Nineteen thirty-eight was a fateful year for Waldo Salt. It was the year the young screenwriter saw his first screenplay, “THE SHOPWARN ANGEL,” produced by Joe Mankiewicz, with a cast featuring James Stewart, Margaret Sullivan, and Walter Pidgeon. It was also the year he joined the American Communist Party, the start of an affiliation that would cause him to be plucked from the brink of fame, blacklisted, and prevented from working in the industry he loved for fifteen years.
Salt, the child of a suicidal mother and right-wing extremist father, came to Hollywood after graduating from Stanford at age eighteen. Among his early adaptations for the screen were Fannie Hurst’s HUMORESQUE and Edith Wharton’s ETHAN FROME. He was friends with Nathaniel West and F. Scott Fitzgerald, and worked on films with some of the period’s best known stars, including Robert Mitchum, William Holden, Burt Lancaster, and Virginia Mayo.
In 1950, as his THE FLAME AND THE ARROW was showing throughout the country’s theaters, Waldo Salt seemed on his way to being one of Hollywood’s major screenwriters. But, for Salt as for many others, the 1950s meant the stifling of their creative talents by a paranoid and restrictive government. In April of 1951 Salt was called to testify before the House Un-American Activities Committee — Senator Joseph McCarthy’s brainchild for the investigation of Communist infiltration of America. Though never held in contempt of Congress, like a number of his colleagues, Salt was clearly identified as a card-carrying Communist and blacklisted for many years. Of that time, Salt said, “I wish we had done something to deserve being blacklisted. I wish we’d had that much influence on film or on politics at that time. I think the world might have been different. But we didn’t.”
Throughout the 1950s and early 1960s, Salt wrote primarily for television and commercials. Using a pseudonym, he worked on a number of films, keeping somewhat in touch with the industry, but no longer at the center of it. Though the blacklist had been lifted, much of his life had fallen into ruin. Divorced, and sick with pneumonia and despair, Salt was living in a cheap New York hotel trying to write television scripts. “I ended up at fifty, over-the-hill, thinking I had no future,” Salt explained. “Finally, I realized that I had allowed myself to write less than I could.” According to fellow writer Ian Hunter, “From then on, Waldo approached screenwriting as an artist.”

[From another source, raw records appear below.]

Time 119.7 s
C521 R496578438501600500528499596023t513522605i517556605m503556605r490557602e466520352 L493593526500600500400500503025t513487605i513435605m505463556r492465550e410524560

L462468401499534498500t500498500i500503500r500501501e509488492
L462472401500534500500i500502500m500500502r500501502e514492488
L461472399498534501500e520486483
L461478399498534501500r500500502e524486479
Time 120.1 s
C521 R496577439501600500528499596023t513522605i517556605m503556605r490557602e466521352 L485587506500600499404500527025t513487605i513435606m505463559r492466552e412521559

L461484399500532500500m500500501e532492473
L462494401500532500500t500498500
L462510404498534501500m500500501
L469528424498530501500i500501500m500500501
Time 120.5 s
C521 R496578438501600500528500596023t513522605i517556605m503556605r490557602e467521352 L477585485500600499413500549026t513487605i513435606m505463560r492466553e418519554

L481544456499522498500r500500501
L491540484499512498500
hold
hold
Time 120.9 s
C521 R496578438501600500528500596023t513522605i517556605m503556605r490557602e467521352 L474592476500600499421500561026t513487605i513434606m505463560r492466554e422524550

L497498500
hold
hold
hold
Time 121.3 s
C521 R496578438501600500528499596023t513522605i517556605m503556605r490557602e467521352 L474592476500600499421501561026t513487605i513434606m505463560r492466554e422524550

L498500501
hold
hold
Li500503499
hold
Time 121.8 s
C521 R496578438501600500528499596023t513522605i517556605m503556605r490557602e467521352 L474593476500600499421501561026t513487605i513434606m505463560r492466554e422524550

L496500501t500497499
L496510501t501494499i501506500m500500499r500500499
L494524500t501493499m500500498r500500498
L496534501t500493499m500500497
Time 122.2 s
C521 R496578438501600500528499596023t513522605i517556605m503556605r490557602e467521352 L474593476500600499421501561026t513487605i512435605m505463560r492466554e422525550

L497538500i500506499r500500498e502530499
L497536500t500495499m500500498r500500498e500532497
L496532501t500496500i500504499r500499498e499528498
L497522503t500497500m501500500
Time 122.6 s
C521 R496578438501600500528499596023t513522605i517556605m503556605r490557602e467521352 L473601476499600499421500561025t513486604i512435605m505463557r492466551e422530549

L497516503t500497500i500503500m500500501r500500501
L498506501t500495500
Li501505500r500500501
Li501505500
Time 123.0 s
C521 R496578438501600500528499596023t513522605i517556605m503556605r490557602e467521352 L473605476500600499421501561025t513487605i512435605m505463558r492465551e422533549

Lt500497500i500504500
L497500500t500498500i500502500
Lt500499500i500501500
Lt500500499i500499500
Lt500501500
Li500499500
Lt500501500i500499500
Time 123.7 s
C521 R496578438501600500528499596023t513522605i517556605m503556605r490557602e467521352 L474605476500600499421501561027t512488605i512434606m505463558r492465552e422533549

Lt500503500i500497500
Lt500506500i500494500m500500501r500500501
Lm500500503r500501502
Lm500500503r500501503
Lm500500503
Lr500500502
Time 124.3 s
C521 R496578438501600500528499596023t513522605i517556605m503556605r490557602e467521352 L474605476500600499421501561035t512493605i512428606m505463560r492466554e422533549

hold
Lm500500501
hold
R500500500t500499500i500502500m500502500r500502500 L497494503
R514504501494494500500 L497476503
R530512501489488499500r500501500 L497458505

Struggling for the next four years to find his voice as a writer, Salt was poised for a comeback when, in 1968, he got the chance to write the screen version of MIDNIGHT COWBOY. Winner of Academy Awards for Best Picture and Best Director, the film also earned Salt the Oscar for Best Adapted Screenplay. It had taken nearly twenty years, but Waldo Salt returned to Hollywood the way he had left it — with dignity.
Beginning with MIDNIGHT COWBOY (1969), Salt’s lifetime of experience culminated in a series of brilliantly written, critically-acclaimed screenplays, including: SERPICO (1972), a film about an honest cop who must choose between loyalty to friends and his moral convictions; THE DAY OF THE LOCUST (1975), Salt’s adaptation of Nathaniel West’s novella; and COMING HOME (1978), the story of a marine wife who falls in love with a paraplegic Vietnam veteran, for which Salt won his second Academy Award.
Less than six months before his death in March of 1987, Salt received the Laurel Award for Screen Achievement, the highest accolade the Writers Guild can bestow. His acceptance speech proves to be a fitting epitaph: “As writers true to ourselves, it will always be hard, and if we’re good, we’ll always be in trouble. Let’s be sure we deserve it.”